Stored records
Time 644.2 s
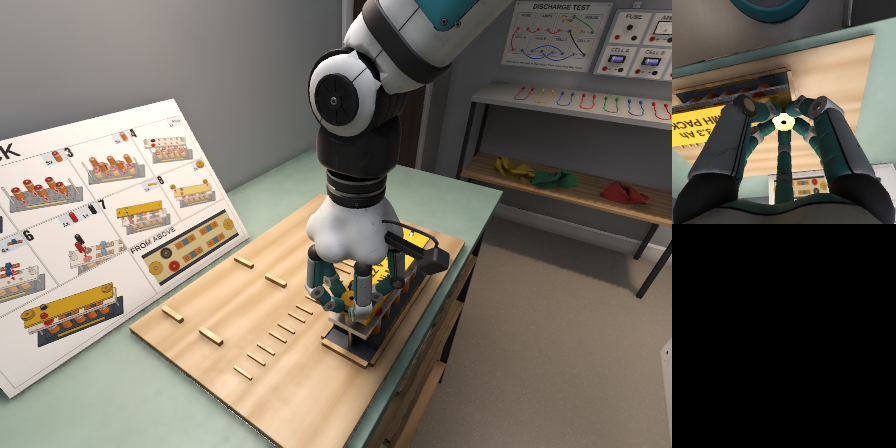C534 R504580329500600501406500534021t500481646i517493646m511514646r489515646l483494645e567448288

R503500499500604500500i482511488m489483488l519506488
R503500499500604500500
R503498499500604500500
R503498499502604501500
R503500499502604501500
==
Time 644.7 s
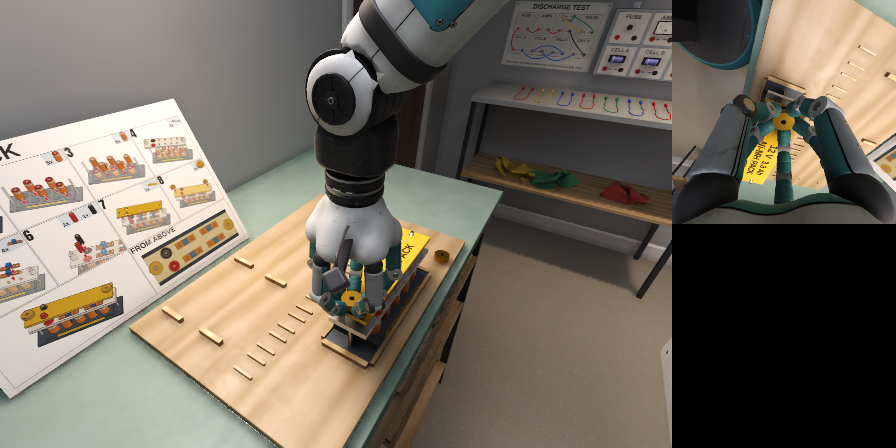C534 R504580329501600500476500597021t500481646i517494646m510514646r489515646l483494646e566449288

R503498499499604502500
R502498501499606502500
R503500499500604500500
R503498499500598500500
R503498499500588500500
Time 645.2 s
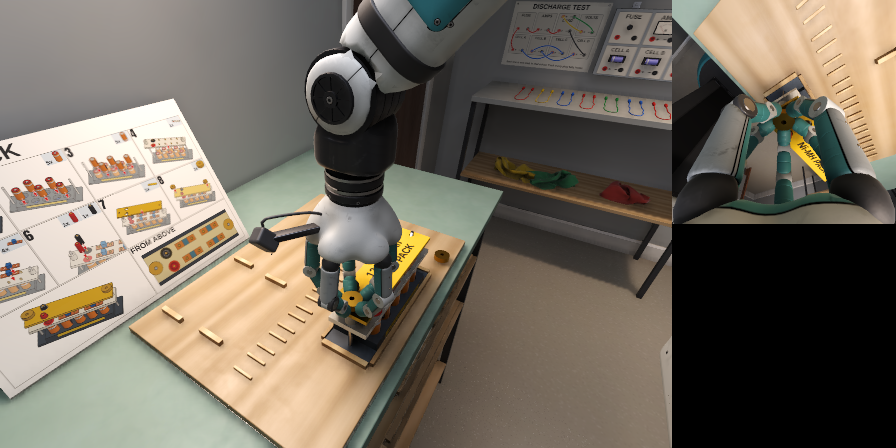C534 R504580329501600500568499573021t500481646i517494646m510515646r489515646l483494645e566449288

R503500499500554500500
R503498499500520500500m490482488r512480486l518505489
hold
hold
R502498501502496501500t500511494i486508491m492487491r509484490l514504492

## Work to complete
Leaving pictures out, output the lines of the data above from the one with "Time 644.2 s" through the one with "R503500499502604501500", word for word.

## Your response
Time 644.2 s
C534 R504580329500600501406500534021t500481646i517493646m511514646r489515646l483494645e567448288

R503500499500604500500i482511488m489483488l519506488
R503500499500604500500
R503498499500604500500
R503498499502604501500
R503500499502604501500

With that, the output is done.